A new therapeutic approach targeting the host's immune response in severe COVID-19 has shown promising results in a Phase 2 clinical trial. The study, conducted by an international research consortium, found that inhibiting Fas ligand (FasL) with asunercept led to faster recovery and reduced mortality in hospitalized patients with moderate-to-severe COVID-19.
The study, published in eClinicalMedicine, demonstrated that patients receiving asunercept, a biotherapeutic FasL inhibitor, recovered in an average of eight days, compared to 13 days in the control group. Furthermore, mortality was reduced by approximately 20% in patients treated with the 100mg and 400mg doses.
Understanding FasL and its Role in COVID-19
FasL, also known as CD95 ligand (CD95L), plays a crucial role in regulating the immune system by inducing apoptosis (programmed cell death) in T lymphocytes once they have fulfilled their function. However, in severe COVID-19, the immune system becomes hyper-activated, leading to an overproduction of FasL. This overproduction results in the excessive death of T cells and the attack of normal lung cells, contributing to lymphopenia and severe lung inflammation, both hallmarks of severe COVID-19.
The therapeutic concept behind asunercept is to block FasL, thereby preventing the excessive death of T cells and lung epithelial cells, and reducing the resulting inflammation.
Clinical Trial Details and Results
The Phase 2 dose-finding study was an academic-industrial collaboration involving researchers from the University of Cologne, University College London (UCL), the Medical University of Vienna, and Apogenix GmbH. The trial was conducted at ten study centers in Spain and Russia between October 2020 and December 2021, involving 438 patients.

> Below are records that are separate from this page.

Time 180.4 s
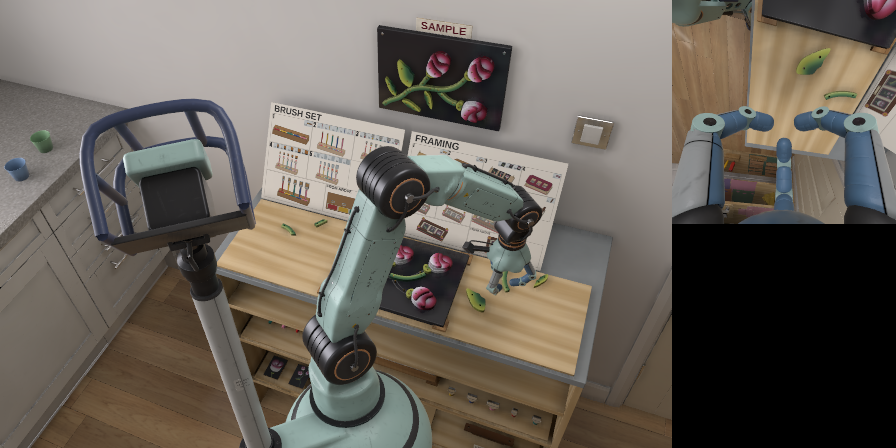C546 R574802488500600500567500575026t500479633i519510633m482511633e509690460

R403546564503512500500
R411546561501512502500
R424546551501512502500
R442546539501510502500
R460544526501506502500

Participants were divided into four groups, all receiving standard of care treatment. Three of the groups also received different doses of asunercept (25 mg, 100 mg, and 400 mg per week), which were compared to the control group. The 100 mg and 400 mg doses showed the most beneficial tendency for early recovery, with an average of eight days, while the 25 mg dose showed recovery after nine days. Patients in the standard-of-care control group achieved clinical improvement after an average of 13 days. Although statistical significance was narrowly missed in each of the individual dose groups, a post-hoc analysis combining the three asunercept dose groups showed a significant therapeutic effect (p<0.05) of the FasL inhibitor in terms of an earlier recovery of eight days on average instead of 13 days in the control group. The 100 mg and 400 mg doses were also associated with a reduction in mortality of approximately 20%.
Implications and Future Directions
Professor Henning Walczak from the University of Cologne and UCL emphasized the importance of targeting the host's immune overreaction rather than the virus itself. "I am therefore confident that our approach should be effective not only during future outbreaks of SARS-CoV-2 variants of concern, but possibly also for other respiratory RNA viruses that may emerge in the human population in the future," he stated.
Dr. Michael Bergmann from the Medical University of Vienna added that the shorter recovery time could reduce the burden on the healthcare system and the restrictions for the population during future pandemics. He also noted that increased levels of FasL are found in samples from the lower respiratory tract of patients severely ill with pandemic influenza A virus, suggesting a broader potential application for FasL inhibition.
While further clinical trials are required to confirm the efficacy of asunercept, the current study indicates that FasL inhibition is a promising therapeutic strategy for managing severe COVID-19 and potentially other severe respiratory viral infections.